= Comito =

Byzantine stage performer

Comito ( died after 528 AD) was a Byzantine stage performer, the daughter of Acacius "the bear-keeper", and an elder sister to Theodora and Anastasia. Through Theodora, Comito was a sister-in-law of Justinian I. The main source of information on Comito's life is Procopius, although Comito is also mentioned by John Malalas, Theophanes the Confessor and Georgios Kedrenos.

==Life==

Comito's father, Acacius, was a bear trainer of the hippodrome's Green faction in Constantinople. Her mother, whose name is not recorded, was a dancer and actress. Acacius died when Comito and her sisters were young, and their mother swiftly remarried in the hopes that the post of animal trainer, which often passed from father to son, would be given to her new husband. However, because Acacius left no son and the second husband of his widow had a weaker claim to the position, the bear-trainer post was given to another man. Comito's mother took her daughters to the hippodrome and presented them to the crowd as supplicants, but the Greens rejected them and they were instead taken in by the Blues.

"When this woman saw the populace assembled in the amphitheater, she placed laurel wreaths on her daughters' heads and in their hands, and sent them out to sit on the ground in the attitude of suppliants. The Greens eyed this mute appeal with indifference; but the Blues were moved to bestow on the children an equal office, since their own animal-keeper had just died. When these children reached the age of girlhood, their mother put them on the local stage, for they were fair to look upon; she sent them forth, however, not all at the same time, but as each one seemed to her to have reached a suitable age. Comito, indeed, had already become one of the leading hetaerae [high class prostitutes] of the day."
Evans notes that Theodora would later favor the Blues as an empress, which could point to them having earned her loyalty through saving her family from the threat of unemployment and poverty.
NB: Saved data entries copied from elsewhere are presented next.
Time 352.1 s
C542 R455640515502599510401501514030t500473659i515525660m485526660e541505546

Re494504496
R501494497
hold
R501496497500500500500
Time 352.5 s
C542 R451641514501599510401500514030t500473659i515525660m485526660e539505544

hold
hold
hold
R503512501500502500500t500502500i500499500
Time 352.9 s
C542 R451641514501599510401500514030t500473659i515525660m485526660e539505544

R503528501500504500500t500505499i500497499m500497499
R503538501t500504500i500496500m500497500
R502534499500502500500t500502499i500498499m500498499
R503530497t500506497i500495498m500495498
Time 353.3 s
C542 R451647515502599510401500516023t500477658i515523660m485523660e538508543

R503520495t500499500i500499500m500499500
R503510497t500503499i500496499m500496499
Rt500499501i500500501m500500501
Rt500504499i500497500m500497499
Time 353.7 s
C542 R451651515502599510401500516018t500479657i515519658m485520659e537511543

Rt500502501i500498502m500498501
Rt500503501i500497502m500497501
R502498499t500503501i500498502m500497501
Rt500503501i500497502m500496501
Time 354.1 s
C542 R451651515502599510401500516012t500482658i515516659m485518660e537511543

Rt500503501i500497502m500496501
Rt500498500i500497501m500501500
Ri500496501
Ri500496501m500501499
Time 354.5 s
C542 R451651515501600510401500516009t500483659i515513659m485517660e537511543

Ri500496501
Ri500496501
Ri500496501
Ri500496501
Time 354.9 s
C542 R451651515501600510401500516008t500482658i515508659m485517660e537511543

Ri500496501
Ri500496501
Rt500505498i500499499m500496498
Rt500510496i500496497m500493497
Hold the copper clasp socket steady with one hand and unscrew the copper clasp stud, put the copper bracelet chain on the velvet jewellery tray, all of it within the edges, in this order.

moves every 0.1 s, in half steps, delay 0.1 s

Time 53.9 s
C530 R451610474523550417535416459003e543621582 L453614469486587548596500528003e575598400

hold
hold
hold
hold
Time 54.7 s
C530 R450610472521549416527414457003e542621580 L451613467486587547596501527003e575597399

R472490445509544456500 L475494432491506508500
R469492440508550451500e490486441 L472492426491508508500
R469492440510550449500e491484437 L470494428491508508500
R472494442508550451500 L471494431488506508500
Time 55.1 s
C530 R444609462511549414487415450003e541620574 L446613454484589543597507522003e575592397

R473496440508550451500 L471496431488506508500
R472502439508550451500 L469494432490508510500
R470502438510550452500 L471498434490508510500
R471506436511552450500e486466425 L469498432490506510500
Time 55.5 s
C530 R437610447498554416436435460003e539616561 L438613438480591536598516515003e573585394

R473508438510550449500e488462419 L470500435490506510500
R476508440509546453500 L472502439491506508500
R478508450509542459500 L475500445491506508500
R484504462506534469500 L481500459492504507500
Once she was determined to be old enough, Comito became a hetaera. According to Procopius, when Theodora was a child, she acted as an assistant to Comito, carrying the bench on which Comito sat during public gatherings.

===Marriage===

John Malalas records that Comito married the general Sittas in 528. The marriage is also recorded by Theophanes and Cedrenus. Sittas and Comito may be the parents of Sophia, who would marry Justin II and succeed Theodora as empress of Eastern Rome. Sophia is recorded as a niece to Theodora, and it is unclear whether she was the daughter of Comito or Anastasia. Whether Anastasia ever married is unknown.